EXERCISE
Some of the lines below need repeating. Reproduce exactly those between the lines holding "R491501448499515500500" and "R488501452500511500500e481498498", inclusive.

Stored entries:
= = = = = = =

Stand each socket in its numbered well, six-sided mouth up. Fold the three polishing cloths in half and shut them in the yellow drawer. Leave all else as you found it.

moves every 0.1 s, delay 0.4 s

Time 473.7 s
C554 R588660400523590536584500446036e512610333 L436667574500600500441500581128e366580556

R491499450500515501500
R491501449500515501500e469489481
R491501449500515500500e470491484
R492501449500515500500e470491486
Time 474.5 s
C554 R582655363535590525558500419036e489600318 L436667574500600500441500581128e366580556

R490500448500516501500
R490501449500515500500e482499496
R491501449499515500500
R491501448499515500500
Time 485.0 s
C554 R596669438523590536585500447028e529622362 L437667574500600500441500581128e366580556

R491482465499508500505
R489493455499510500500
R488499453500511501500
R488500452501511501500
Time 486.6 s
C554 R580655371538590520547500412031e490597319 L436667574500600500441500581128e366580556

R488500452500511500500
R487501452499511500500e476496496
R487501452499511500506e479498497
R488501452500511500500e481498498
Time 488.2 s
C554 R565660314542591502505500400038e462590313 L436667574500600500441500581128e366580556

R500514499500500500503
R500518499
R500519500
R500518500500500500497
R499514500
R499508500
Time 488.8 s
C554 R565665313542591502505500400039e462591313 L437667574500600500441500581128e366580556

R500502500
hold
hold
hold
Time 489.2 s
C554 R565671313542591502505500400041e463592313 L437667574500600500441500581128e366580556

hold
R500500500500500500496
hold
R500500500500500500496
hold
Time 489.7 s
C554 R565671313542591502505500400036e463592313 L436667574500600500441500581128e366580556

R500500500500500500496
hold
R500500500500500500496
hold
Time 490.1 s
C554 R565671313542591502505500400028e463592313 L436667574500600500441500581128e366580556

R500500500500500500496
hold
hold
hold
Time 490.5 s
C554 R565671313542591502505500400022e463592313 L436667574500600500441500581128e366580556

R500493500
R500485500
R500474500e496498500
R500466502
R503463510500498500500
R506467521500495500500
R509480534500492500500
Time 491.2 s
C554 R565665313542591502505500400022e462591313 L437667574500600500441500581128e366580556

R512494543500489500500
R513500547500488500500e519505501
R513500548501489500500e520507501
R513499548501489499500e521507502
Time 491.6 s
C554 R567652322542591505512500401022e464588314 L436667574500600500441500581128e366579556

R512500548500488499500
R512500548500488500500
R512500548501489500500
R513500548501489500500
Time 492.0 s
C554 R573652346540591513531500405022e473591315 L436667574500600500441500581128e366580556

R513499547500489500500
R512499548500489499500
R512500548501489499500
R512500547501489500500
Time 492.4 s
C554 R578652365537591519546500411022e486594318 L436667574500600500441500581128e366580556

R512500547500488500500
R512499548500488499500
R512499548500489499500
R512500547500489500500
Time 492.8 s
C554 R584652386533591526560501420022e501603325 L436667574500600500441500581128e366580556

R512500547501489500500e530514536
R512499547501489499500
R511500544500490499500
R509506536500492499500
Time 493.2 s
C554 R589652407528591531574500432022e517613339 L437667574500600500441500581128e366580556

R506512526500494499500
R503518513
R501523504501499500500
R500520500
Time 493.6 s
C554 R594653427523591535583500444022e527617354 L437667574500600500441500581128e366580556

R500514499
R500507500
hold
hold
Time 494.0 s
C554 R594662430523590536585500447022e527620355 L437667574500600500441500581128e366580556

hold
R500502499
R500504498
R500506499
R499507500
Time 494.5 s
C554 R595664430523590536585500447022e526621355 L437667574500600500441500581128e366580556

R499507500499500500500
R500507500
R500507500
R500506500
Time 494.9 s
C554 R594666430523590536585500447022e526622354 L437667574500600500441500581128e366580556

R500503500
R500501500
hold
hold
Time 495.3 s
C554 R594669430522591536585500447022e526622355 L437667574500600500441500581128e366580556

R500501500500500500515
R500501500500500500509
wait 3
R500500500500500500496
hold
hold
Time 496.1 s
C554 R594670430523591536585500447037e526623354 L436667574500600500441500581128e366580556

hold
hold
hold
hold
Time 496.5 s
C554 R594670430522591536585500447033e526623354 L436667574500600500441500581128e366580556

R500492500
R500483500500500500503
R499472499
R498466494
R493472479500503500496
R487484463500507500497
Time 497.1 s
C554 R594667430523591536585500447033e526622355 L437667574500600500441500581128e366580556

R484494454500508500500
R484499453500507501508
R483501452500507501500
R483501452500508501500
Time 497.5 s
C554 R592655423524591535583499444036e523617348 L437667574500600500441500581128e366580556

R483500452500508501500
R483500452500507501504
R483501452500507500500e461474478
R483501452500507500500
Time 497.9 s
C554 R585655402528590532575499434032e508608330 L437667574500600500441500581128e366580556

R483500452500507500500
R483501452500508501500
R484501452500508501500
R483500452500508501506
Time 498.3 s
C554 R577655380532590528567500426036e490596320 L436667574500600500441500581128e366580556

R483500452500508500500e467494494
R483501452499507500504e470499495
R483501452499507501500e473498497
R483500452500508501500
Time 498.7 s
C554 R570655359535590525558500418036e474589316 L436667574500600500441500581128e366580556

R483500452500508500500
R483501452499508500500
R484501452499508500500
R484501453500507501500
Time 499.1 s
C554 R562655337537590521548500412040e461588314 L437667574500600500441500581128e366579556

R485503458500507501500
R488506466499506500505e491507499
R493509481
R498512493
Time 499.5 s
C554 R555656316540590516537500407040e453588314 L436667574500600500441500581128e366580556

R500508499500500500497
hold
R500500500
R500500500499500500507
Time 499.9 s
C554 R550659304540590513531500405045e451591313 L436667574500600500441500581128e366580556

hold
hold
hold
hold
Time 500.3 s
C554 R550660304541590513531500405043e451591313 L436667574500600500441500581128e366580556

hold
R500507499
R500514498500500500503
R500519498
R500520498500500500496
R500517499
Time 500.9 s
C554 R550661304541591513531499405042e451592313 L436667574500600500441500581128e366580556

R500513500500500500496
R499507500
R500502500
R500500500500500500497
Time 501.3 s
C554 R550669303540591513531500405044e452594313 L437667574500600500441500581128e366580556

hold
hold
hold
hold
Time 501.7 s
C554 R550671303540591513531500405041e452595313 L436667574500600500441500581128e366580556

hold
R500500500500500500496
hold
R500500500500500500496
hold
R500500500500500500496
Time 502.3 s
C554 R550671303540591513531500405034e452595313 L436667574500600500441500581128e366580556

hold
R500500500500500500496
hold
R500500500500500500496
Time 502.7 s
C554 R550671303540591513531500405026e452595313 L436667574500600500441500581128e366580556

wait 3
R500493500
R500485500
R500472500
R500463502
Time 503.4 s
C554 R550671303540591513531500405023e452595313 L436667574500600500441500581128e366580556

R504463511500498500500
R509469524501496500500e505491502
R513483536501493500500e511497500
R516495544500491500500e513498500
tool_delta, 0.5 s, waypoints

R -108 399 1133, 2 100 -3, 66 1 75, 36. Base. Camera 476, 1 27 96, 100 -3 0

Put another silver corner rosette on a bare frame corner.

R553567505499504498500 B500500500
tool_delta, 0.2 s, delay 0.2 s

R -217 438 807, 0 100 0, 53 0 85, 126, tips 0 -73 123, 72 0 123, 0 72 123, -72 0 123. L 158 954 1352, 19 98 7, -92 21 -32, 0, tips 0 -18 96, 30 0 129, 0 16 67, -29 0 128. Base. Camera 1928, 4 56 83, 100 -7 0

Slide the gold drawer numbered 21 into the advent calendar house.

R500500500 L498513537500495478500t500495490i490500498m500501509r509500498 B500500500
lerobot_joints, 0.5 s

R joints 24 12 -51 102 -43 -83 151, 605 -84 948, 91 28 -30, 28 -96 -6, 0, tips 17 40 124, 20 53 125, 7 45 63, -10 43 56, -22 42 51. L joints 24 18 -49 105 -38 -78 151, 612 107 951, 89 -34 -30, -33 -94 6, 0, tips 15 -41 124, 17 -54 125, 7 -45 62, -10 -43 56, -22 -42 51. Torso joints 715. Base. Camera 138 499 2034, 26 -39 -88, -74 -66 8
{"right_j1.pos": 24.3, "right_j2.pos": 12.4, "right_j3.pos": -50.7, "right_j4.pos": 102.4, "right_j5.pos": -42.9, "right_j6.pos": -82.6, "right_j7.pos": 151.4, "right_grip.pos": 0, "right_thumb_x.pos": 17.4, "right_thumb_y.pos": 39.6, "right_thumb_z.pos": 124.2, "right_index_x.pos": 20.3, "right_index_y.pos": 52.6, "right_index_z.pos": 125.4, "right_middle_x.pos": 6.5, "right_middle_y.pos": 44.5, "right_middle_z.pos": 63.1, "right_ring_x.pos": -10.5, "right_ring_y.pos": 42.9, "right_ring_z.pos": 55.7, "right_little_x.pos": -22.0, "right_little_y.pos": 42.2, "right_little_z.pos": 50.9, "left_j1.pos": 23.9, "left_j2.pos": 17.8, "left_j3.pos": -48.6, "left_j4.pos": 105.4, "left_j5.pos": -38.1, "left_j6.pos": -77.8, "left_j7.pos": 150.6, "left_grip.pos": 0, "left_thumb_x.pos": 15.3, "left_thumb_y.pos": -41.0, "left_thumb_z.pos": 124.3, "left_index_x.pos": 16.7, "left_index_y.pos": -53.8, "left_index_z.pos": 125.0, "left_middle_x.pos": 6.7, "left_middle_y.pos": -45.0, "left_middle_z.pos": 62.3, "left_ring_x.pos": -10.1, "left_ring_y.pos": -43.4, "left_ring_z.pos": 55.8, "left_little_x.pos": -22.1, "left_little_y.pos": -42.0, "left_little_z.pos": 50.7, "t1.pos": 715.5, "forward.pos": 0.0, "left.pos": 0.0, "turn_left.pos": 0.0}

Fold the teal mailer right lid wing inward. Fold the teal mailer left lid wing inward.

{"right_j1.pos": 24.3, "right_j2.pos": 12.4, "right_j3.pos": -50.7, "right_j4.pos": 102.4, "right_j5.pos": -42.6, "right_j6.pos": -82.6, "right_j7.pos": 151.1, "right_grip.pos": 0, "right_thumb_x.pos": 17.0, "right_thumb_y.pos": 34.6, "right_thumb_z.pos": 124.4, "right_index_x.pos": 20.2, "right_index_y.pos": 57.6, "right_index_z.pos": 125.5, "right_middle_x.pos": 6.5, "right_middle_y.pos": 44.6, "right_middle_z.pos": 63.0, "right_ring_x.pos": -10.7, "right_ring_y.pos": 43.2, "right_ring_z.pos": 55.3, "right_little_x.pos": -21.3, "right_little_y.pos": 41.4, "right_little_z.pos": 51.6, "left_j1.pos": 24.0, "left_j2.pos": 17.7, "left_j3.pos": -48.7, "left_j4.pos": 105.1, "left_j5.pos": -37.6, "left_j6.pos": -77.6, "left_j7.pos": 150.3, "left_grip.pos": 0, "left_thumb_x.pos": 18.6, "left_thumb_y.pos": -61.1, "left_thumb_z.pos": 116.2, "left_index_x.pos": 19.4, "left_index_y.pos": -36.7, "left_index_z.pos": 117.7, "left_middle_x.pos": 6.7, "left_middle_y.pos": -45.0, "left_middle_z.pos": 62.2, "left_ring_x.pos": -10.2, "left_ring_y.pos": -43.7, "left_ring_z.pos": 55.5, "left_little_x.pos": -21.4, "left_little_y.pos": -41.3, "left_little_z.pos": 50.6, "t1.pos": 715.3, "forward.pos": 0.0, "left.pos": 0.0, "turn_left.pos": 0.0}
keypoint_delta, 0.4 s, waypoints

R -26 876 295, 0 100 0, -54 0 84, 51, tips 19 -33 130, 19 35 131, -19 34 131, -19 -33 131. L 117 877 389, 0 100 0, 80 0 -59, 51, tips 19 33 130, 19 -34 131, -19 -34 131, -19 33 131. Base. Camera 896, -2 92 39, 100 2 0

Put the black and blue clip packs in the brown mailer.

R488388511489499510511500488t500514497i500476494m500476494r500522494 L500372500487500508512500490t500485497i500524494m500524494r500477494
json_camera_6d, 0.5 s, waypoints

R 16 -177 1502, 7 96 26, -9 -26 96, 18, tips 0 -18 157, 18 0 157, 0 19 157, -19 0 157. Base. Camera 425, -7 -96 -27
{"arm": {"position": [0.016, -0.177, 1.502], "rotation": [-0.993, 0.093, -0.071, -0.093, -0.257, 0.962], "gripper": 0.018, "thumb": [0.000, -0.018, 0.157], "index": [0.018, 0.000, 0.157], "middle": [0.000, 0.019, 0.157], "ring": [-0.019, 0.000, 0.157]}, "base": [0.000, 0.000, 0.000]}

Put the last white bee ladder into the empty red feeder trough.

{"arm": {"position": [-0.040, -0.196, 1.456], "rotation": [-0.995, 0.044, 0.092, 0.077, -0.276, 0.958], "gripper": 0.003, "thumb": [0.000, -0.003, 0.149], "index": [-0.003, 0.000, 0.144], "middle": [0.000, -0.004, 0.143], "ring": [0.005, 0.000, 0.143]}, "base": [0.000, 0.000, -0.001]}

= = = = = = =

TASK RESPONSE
R491501448499515500500
Time 485.0 s
C554 R596669438523590536585500447028e529622362 L437667574500600500441500581128e366580556

R491482465499508500505
R489493455499510500500
R488499453500511501500
R488500452501511501500
Time 486.6 s
C554 R580655371538590520547500412031e490597319 L436667574500600500441500581128e366580556

R488500452500511500500
R487501452499511500500e476496496
R487501452499511500506e479498497
R488501452500511500500e481498498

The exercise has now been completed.